- All for Parks v1 and v2
Years ago I began a hobby of going for walks and taking photos in Seattle's city parks. The photos I took excited me even though I was just an amateur with a cheap camera. I wanted to do some sort of project with them, but I didn't know what it should be. I explored several formats of the photos with text, and settled on a design for a set of posters. The posters were inspired by my photos, but I wanted the design to inspire other photographers to support a common cause through their creations. That proved to be a challenge.
Later I found a merch site that offered T-shirts made from material that is printed with your design before it is cut and sewed into a shirt, so that the design covers the entire shirt. I felt these shirts would be more socially interactive than the posters, and would provide a more immersive experience than just a T-shirt with a picture printed on it. I designed a template for the shirts with photos from my hikes. I hoped these shirts could become examples for a platform of sorts for other outdoor photographers to share their experiences.

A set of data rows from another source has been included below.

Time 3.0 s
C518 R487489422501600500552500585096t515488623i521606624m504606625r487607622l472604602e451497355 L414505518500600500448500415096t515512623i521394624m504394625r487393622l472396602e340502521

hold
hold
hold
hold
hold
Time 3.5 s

The idea seemed to address some problems I had identified with the online merch model:
- As an individual it's hard to gain recognition and build a following.
- Creation process is too open-ended, tedious, and granular. No focus.

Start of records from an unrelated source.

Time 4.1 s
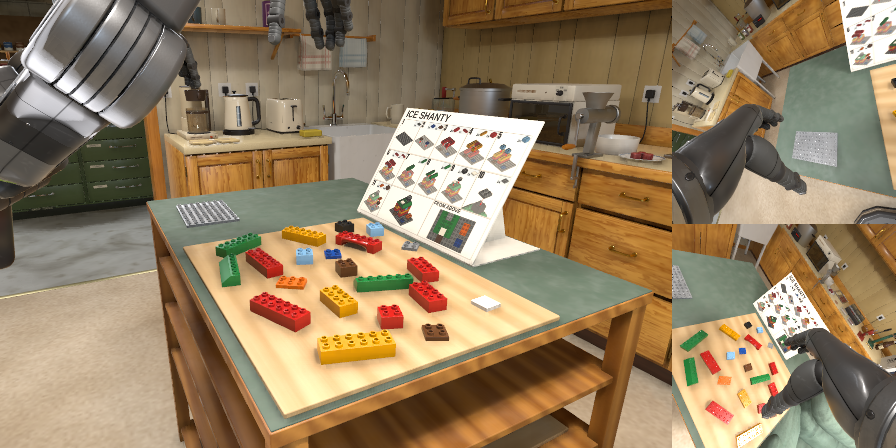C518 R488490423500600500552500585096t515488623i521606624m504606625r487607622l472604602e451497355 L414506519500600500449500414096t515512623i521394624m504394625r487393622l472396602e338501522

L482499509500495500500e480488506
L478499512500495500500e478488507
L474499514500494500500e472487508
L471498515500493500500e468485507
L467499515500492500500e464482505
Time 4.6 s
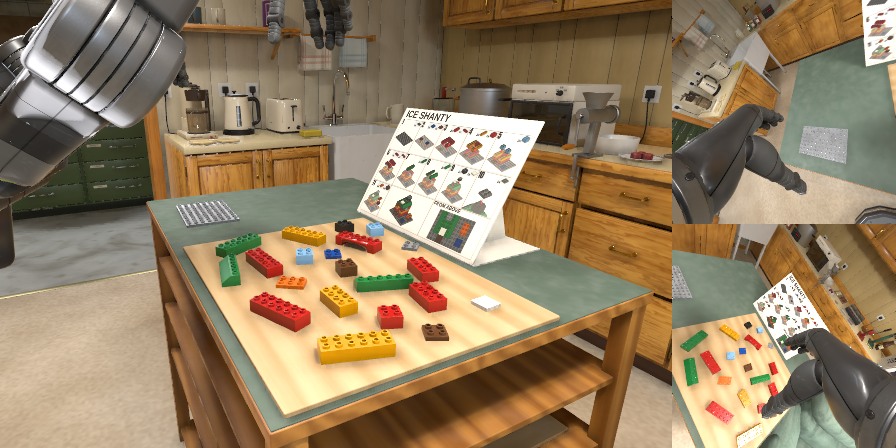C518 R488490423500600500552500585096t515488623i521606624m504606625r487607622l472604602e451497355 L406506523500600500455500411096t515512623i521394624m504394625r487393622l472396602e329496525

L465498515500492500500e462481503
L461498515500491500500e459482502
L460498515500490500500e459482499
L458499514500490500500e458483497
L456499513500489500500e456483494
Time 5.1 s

On the other hand, I discovered several new problems:
- The shirts in hand weren't as desirable as they appeared on screen.
- The merch site doesn't adjust the size of the printed image for different sized shirts. Product previews can be wildly misleading for some sizes. Production process limits design options.
- Design iteration is too expensive and time consuming to justify risk/reward. This template design remains unresolved.
- Are T-shirts really the right kind of product for this cause and community?
Finally, I decided to shelf the whole idea.
- Outcome
This project has always been a conceptual exploration, and it is ongoing. The idea currently has grown beyond t-shirts and hiking to thinking about NFTs and web3 social networks.